Diese unabhängigen Experten „helfen bei der Bewertung und ethischen Prüfung der Vorschläge“, schrieb die Kommission.
Die Bürgerbeauftragte Emily O’Reilly sagte jedoch, dass es keine eindeutigen Beweise dafür gebe, dass diese Experten tatsächlich unabhängig sind, da die Kommission sich auf Selbstauskünfte verlässt, die besagen, dass es keine Interessenkonflikte geben wird.
Es ist das dritte Mal, dass die EU-Ombudsstelle diese Bedenken seit dem Beginn der ersten EU-Innovationsprogramme im Bereich Verteidigung äußerte.
Die Untersuchung erfolgte, nachdem einige Kritiker in den EU-Mitgliedsstaaten auf eine unfaire Auswahl bei der Projektvergabe hingewiesen haben.
Andere, wie das Europäische Netzwerk gegen Waffenhandel (ENAAT), haben auch die mangelnde Transparenz beim Bericht der Experten über die Einhaltung der ethischen Grundsätze kritisiert. Die Analysen der Experten sind nicht öffentlich.
Keine offizielle Bewertung
„Die Kommission […] gab an, dass sie sich weitgehend auf die Selbstauskünfte der Experten verlässt, um mögliche Interessenkonflikte zu vermeiden“, schrieb die Ombudsstelle.
Die Kommission erhielt daher eine Reihe von Fragen, die ein breites Spektrum von Themen abdecken, um das Auswahlverfahren für die Experten zu analysieren. Diese sollen bis zum 31. Januar 2024 beantwortet werden.
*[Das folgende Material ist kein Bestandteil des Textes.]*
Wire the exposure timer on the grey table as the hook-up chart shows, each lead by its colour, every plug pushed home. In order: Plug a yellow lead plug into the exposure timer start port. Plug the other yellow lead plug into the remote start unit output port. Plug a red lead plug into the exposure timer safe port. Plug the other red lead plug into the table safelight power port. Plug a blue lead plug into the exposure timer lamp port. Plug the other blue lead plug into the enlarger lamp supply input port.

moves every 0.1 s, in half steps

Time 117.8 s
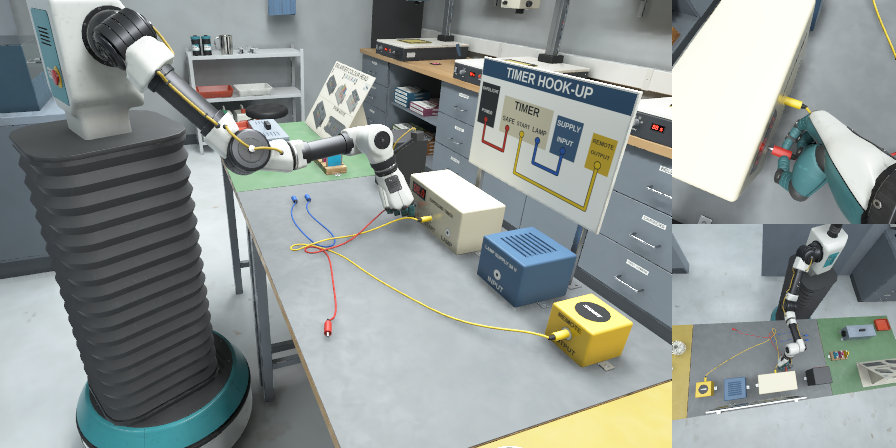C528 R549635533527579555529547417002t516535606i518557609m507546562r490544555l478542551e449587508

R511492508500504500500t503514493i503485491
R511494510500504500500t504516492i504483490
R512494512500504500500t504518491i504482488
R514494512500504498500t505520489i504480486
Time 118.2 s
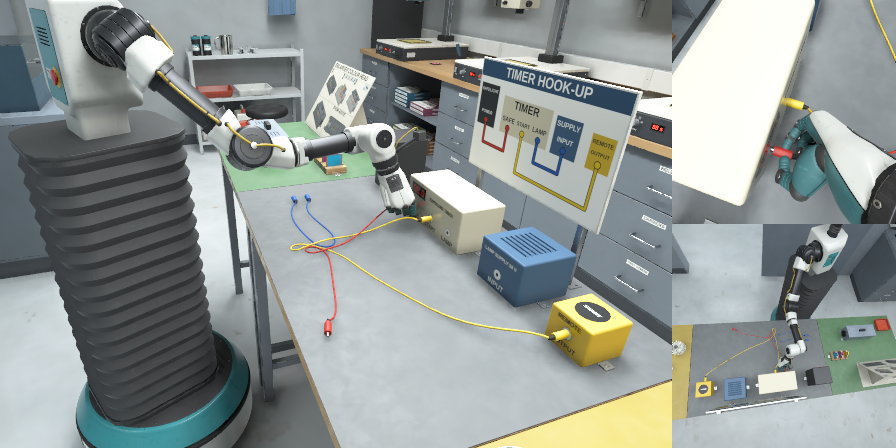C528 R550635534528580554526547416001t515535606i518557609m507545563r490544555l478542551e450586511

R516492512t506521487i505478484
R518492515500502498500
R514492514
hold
Die Kommission müsse beantworten, „wie [ihre] Mitarbeiter die Selbstauskünfte der Experten bewerten und überprüfen, wie oft Interessenkonflikte festgestellt wurden, ob die Kommission über Leitlinien verfügt, wann Experten trotz potenzieller Interessenkonflikte weiterbeschäftigt werden können, und wie die Kommission mit Warnungen über Interessenkonflikte aus externen Quellen umgeht.“
Das Europäische Netzwerk gegen Waffenhandel (ENAAT) erklärte gegenüber Euractiv: „Auf den ersten Blick beschränken die Auswahlkriterien für die Kandidaten, die die Kommission bei der Umsetzung des EVF unterstützen können, weitgehend auf diejenigen, die eine militärische Laufbahn hinter sich haben, sei es im öffentlichen oder privaten Sektor.“ Dies „macht es unabhängigen Experten, wie zum Beispiel Universitätsforschern ohne Verbindungen zur Industrie, schwer, sich zu bewerben.“
Euractiv vermutet, dass das Auswahlverfahren der Kommission offiziell keine Berater ausschließt, die indirekt auch für Verteidigungsunternehmen oder nationale Verteidigungsministerien arbeiten könnten.
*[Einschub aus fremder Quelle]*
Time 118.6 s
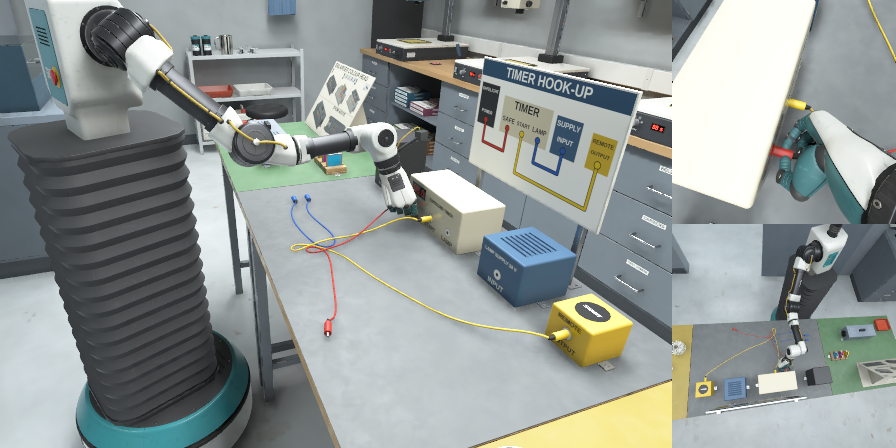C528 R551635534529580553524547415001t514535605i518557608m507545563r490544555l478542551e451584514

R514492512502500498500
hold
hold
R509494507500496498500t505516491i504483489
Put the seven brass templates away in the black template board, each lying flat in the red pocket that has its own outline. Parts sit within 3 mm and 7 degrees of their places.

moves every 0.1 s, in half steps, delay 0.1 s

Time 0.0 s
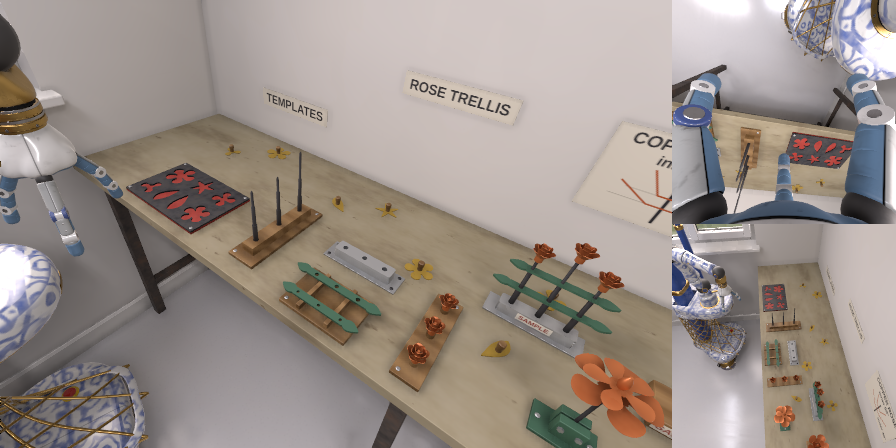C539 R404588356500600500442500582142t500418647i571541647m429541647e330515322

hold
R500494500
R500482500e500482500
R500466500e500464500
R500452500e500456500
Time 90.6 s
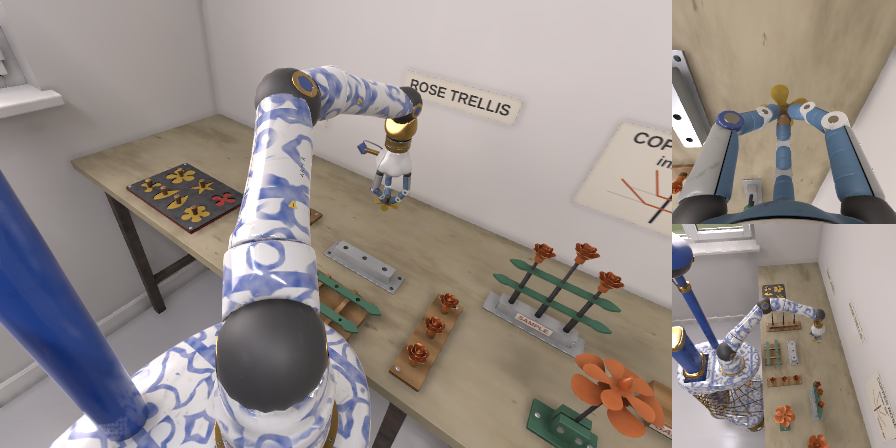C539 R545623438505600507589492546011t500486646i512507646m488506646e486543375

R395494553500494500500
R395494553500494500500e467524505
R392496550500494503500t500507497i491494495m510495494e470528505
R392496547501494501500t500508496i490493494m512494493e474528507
Die Namen der Experten seien jedoch nicht öffentlich, so die Ombudsstelle weiter.
„Entgegen der allgemeinen Praxis bei der Bewertung von Vorschlägen, die EU-Mittel erhalten sollen, ist die Kommission nicht verpflichtet, die Namen der Experten zu veröffentlichen, die sie für EVF-geförderte Projekte konsultiert“, schrieb das Büro der Bürgerbeauftragten.
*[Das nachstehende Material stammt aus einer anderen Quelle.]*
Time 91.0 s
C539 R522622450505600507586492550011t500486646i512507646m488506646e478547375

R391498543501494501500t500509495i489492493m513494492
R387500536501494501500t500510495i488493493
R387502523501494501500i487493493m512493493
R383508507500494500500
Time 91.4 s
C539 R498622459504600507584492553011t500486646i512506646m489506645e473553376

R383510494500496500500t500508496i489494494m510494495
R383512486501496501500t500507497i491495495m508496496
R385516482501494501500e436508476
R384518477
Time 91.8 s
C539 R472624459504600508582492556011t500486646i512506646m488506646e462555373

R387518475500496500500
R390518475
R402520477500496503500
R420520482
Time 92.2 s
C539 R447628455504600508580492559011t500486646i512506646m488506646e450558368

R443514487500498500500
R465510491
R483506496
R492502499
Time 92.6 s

Ein Sprecher der Europäischen Kommission sagte, man habe die Anfrage für Informationen von der Ombudsstelle erhalten und werde „in vollem Umfang bei ihrer Untersuchung kooperieren“. Der Sprecher fügte hinzu, dass die Antworten der Kommission veröffentlicht werden würden.
Zögern der Mitgliedsstaaten
Im Jahr 2018 forderte die Ombudsstelle mehr Transparenz über das beratende Gremium aus „Experten“, die die Entwicklung der Gemeinsamen Sicherheits- und Verteidigungspolitik (GSVP) der EU beeinflussen.
Sie stellten auch einen Mangel an Transparenz bei der Bewertung über die Einhaltung des Völkerrechts und der Menschenrechte bei den vorgeschlagenen Projekten für Verteidigungstechnologien im Rahmen des EVF-Pilotprojekts durch die Kommission fest.
Die Frage der Transparenz in Verteidigungsangelegenheiten ist aufgrund der sensiblen Informationen heikel. Zu viel Transparenz bereitet den Mitgliedstaaten und der Kommission Sorgen.
Der Vorschlag von Binnenmarktkommissar Thierry Breton, dass die Mitgliedstaaten und die Industrie sensible Informationen über ihre Produktionskapazitäten und Wertschöpfungsketten austauschen sollten, wurde abgelehnt und auf eine spätere Phase verschoben, als es im Rahmen des Gesetzes zur Unterstützung der Munitionsproduktion (ASAP) darum ging, die Produktion für die Ukraine hochzufahren.
Die Generaldirektion DEFIS, die für Angelegenheiten der Verteidigungsindustrie zuständig ist, hat ebenfalls Probleme mit der Sicherung sensibler Informationen, wie das französische Online-Medium Lettre A letzte Woche berichtete.